En aquel tiempo, Jesús se fue a la otra orilla del mar de Galilea o lago de Tiberíades. Lo seguía mucha gente, porque habían visto los signos que hacía curando a los enfermos. Jesús subió al monte y se sentó allí con sus discípulos.

Estaba cerca la Pascua, festividad de los judíos. Viendo Jesús que mucha gente lo seguía, le dijo a Felipe: “¿Cómo compraremos pan para que coman éstos?”. Le hizo esta pregunta para ponerlo a prueba, pues él bien sabía lo que iba a hacer. Felipe le respondió: “Ni doscientos denarios de pan bastarían para que a cada uno le tocara un pedazo de pan”. Otro de sus discípulos, Andrés, el hermano de Simón Pedro, le dijo: “Aquí hay un muchacho que trae cinco panes de cebada y dos pescados. Pero ¿qué es eso para tanta gente?”. Jesús le respondió: “Díganle a la gente que se siente”. En aquel lugar había mucha hierba. Todos, pues, se sentaron ahí; y tan solo los hombres eran unos cinco mil.

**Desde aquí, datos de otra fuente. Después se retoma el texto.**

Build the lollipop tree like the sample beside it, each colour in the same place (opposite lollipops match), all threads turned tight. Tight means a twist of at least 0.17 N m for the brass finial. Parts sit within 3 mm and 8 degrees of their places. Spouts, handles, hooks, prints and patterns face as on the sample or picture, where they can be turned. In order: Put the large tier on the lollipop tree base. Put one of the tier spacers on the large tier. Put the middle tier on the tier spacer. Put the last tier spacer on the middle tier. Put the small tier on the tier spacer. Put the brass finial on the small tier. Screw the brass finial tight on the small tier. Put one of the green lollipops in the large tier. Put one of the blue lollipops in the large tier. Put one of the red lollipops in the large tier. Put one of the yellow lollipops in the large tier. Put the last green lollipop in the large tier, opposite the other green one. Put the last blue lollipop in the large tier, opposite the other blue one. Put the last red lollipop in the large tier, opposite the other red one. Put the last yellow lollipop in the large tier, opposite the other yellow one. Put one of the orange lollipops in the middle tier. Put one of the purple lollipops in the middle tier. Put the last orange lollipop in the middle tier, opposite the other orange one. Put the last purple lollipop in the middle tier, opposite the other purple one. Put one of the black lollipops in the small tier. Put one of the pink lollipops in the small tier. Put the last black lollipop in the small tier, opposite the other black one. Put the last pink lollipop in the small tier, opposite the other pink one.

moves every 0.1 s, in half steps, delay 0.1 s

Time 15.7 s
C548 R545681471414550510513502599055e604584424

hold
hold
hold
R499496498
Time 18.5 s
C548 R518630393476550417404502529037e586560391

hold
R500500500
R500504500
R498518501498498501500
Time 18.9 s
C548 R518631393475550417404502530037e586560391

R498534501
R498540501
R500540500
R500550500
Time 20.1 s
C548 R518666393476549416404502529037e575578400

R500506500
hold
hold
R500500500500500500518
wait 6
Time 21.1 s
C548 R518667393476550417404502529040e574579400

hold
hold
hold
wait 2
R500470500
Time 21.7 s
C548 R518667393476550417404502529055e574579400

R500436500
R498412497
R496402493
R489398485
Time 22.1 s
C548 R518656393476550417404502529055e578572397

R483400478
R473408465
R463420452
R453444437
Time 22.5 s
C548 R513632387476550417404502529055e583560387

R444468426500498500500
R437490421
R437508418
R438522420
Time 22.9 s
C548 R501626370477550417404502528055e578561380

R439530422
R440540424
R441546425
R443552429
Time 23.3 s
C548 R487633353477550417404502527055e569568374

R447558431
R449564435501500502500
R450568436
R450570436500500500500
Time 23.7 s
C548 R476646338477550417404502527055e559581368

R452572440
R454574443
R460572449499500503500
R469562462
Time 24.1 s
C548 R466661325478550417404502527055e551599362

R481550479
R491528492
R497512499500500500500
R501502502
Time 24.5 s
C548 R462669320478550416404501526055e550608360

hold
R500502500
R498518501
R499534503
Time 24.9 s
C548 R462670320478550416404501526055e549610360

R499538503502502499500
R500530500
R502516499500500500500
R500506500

Enseguida tomó Jesús los panes, y después de dar gracias a Dios, se los fue repartiendo a los que se habían sentado a comer. Igualmente les fue dando de los pescados todo lo que quisieron. Después de que todos se saciaron, dijo a sus discípulos: “Recojan los pedazos sobrantes, para que no se desperdicien”. Los recogieron y con los pedazos que sobraron de los cinco panes llenaron doce canastos.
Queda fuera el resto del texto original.